Our indirect reflections test measures the amount of light that diffuses across the screen. As mentioned before, when light hits the screen, it's either absorbed, reflected to the source like a mirror, or is scattered across the screen. Matte finishes typically diffuse the light across the screen, creating an effect where the light looks like a hazy circle. This measurement is important for rooms with a few lights, but none that are directly on it, such as if you're in a room with a window, but the sun isn't directly shining through it.
We use a similar process as when we measure the total reflections, using the same sphere and torch lamp. However, this time the sphere is rotated so that the light directly reflecting off the screen comes back out through the sphere. Any light that reflects off the screen like a mirror isn't counted for in this test, and we just want to see the amount of light that scatters across the monitor. Once again, we measure the indirect reflections as a percentage of the total light displayed on it; a monitor with 3% indirect reflections has 97% of light either being absorbed or reflected outwards.
Finally, we also want to know the percentage of light that's being reflected off the screen like a mirror. Calculating this is really simple: we subtract the indirect reflections percentage from the total reflections, and this gives us the calculated direct reflections. Essentially, the direct reflections and the indirect reflections add up to the total reflections. So, if a monitor has 2% direct reflections and 3% indirect reflections, that means 5% of the total light is being reflected, while the other 95% is absorbed by the screen. Knowing the amount of direct reflections is good if you have light sources facing towards the screen, as it can get distracting if there are too many reflections going into your eyes.
In terms of improving the actual reflection handling, there isn't much you can do. However, you can reduce the total amount of glare by moving the screen away from light sources, and if possible, into dim rooms. If you have a desktop at the office and can't move it, try raising the monitor's brightness settings, as many monitors can easily get bright enough to fight glare.

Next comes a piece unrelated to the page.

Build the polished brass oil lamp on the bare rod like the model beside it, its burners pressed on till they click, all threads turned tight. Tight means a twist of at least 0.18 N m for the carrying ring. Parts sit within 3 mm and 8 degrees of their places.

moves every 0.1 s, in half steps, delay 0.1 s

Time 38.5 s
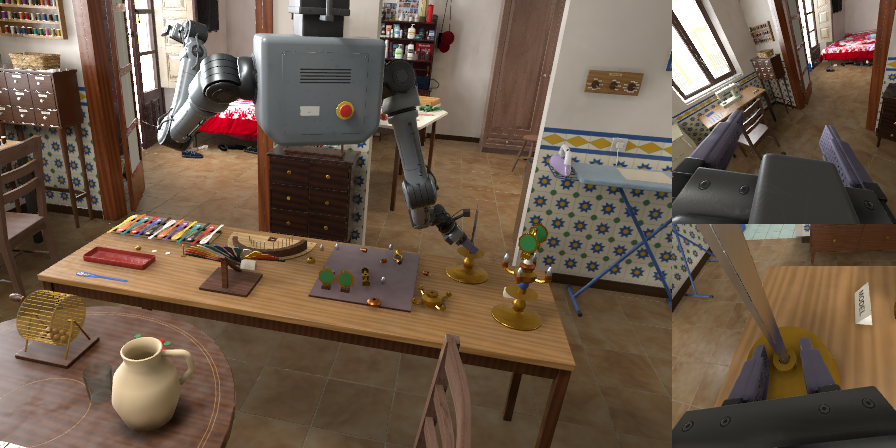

Having a monitor with good reflection handling is important if you work in a well-lit room. You don't want too much light reflecting off the display, or it can be distracting and even hard to see the screen properly. Most monitors have an anti-glare coating that absorbs the majority of light directed towards them. Different types of coating react with light in their own unique ways, and most monitors have a matte finish that diffuses light across the screen in an attempt to reduce the amount of glare. If you still have trouble seeing your screen in a well-lit room, you can also try to raise the monitor's brightness or position it away from light sources.